STF pode anular fatiamento de veto presidencial

A sessão mais recente no Congresso Nacional abriu uma discussão que, embora técnica à primeira vista, tem potencial de reverberar por todo o sistema político. No centro do debate está a decisão do presidente do Senado, Davi Alcolumbre, de “fatiar” um veto presidencial — ou seja, submeter à análise apenas partes dele, em vez do conjunto completo. A medida acendeu alertas entre juristas e parlamentares por aparentemente contrariar o rito previsto no artigo 66 da Constituição Federal de 1988.
Na prática, o procedimento adotado rompe com uma tradição institucional consolidada. Historicamente, vetos presidenciais são apreciados de forma integral, justamente para evitar interpretações fragmentadas que possam comprometer a coerência da norma. Ao alterar esse fluxo, ainda que com intenção política pontual, cria-se uma zona cinzenta: abre-se espaço para decisões casuísticas, sujeitas a questionamentos jurídicos imediatos.

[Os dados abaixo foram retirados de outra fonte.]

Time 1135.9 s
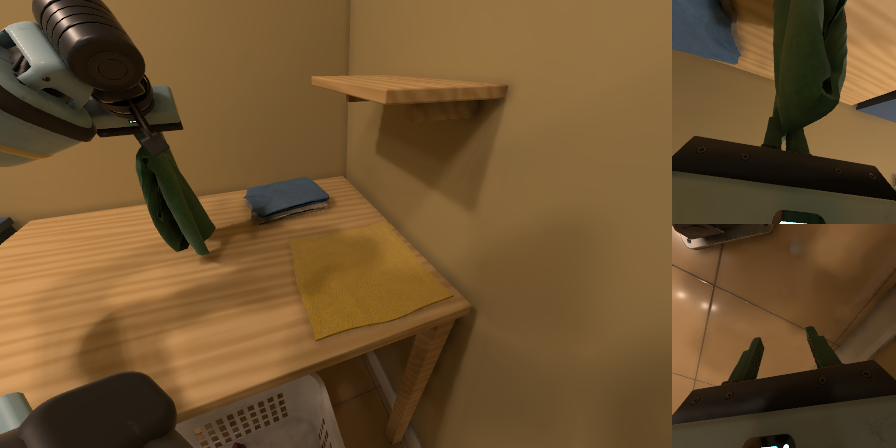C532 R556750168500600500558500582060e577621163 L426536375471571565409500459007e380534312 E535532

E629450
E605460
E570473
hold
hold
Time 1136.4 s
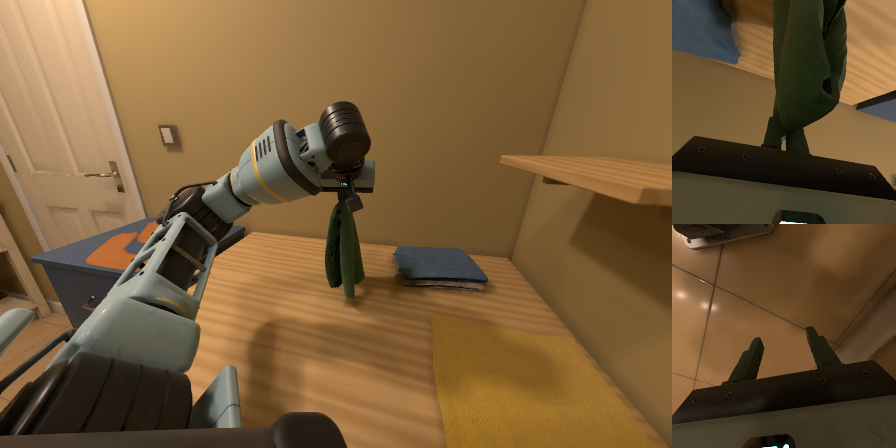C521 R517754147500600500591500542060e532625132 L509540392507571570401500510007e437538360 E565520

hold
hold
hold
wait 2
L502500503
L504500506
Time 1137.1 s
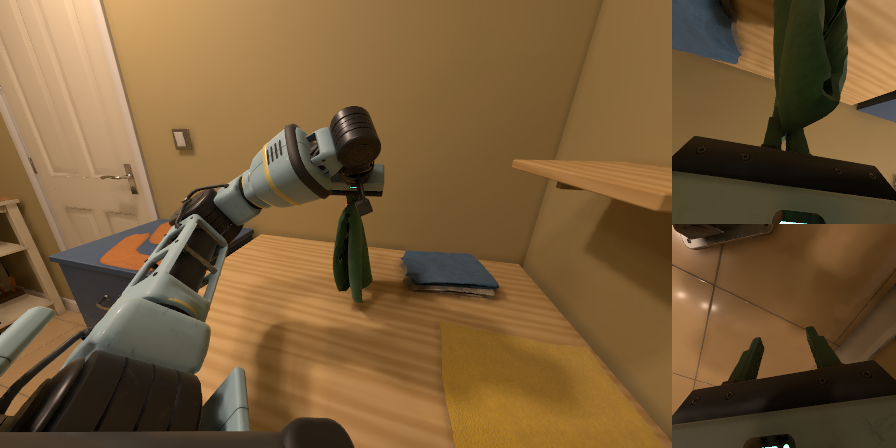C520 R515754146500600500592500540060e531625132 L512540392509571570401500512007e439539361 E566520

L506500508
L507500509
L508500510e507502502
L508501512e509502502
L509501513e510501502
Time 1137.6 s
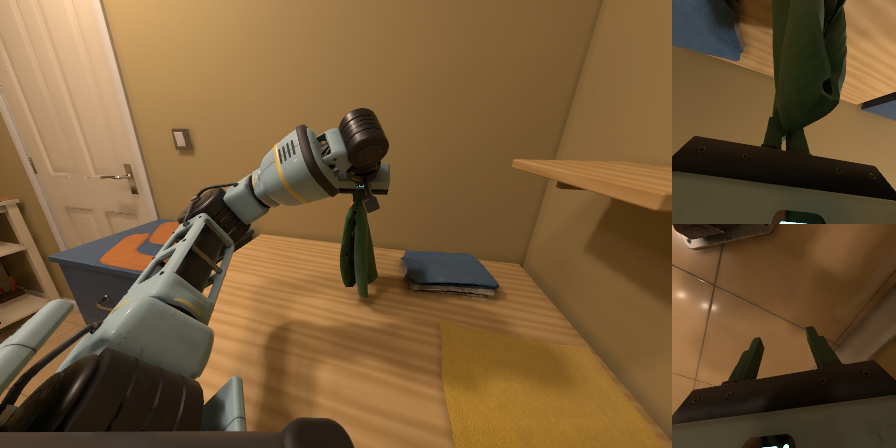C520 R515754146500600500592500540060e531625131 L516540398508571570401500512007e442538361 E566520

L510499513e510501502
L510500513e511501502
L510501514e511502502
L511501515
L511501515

Esse tipo de controvérsia dificilmente permanece restrito ao Legislativo. O Supremo Tribunal Federal já demonstrou, em ocasiões anteriores, pouca tolerância com inovações procedimentais que não estejam claramente respaldadas pela Constituição. A Corte costuma agir quando identifica vícios formais — não necessariamente no conteúdo da decisão, mas na forma como ela foi construída. E, nesse caso, o debate não gira em torno do mérito do veto, mas da forma de sua apreciação.
Nos bastidores de Brasília, o tema reacende uma discussão antiga: até onde vai a autonomia do Congresso para reinterpretar seus próprios ritos? E mais importante, qual é o limite antes que isso afete o equilíbrio entre os Poderes? A previsibilidade das regras é um dos pilares da segurança jurídica. Quando esse pilar balança, o impacto não é apenas institucional — ele alcança a economia, os investimentos e a confiança internacional.
Vale lembrar que, em governos anteriores, incluindo os mandatos de Luiz Inácio Lula da Silva, houve um cuidado considerável em manter os ritos legislativos intactos, mesmo em cenários de forte pressão política. Não por formalidade excessiva, mas por estratégia: respeitar o processo é garantir que decisões tomadas hoje não sejam desfeitas amanhã.
O próprio presidente tem reforçado esse discurso em diferentes arenas. Em participação recente na Organização das Nações Unidas, Lula destacou que instituições sólidas são fundamentais para a estabilidade democrática. A fala, ainda que voltada ao cenário global, dialoga diretamente com o momento interno do país. Afinal, não há política pública duradoura sem base jurídica consistente — algo evidente em programas como o Bolsa Família, que dependem de previsibilidade institucional para funcionar plenamente.
Se o caso avançar ao STF e houver anulação da votação, o recado tende a ser claro: procedimentos importam tanto quanto resultados. Isso pode levar o Congresso a revisar práticas internas e reforçar a observância do regimento, evitando novos conflitos.
Ao mesmo tempo, o episódio deve influenciar negociações futuras. Em um ambiente político já marcado por polarização, qualquer sinal de insegurança jurídica amplia tensões e exige maior habilidade de articulação entre governo e oposição.
No fim das contas, o ponto mais relevante talvez não seja o veto em si, mas o precedente que pode surgir desse impasse. A forma como essa questão será resolvida ajudará a definir os contornos da atuação legislativa nos próximos anos. Em um cenário onde o Brasil busca estabilidade e crescimento, respeitar as regras do jogo não é apenas uma exigência legal — é uma necessidade estratégica.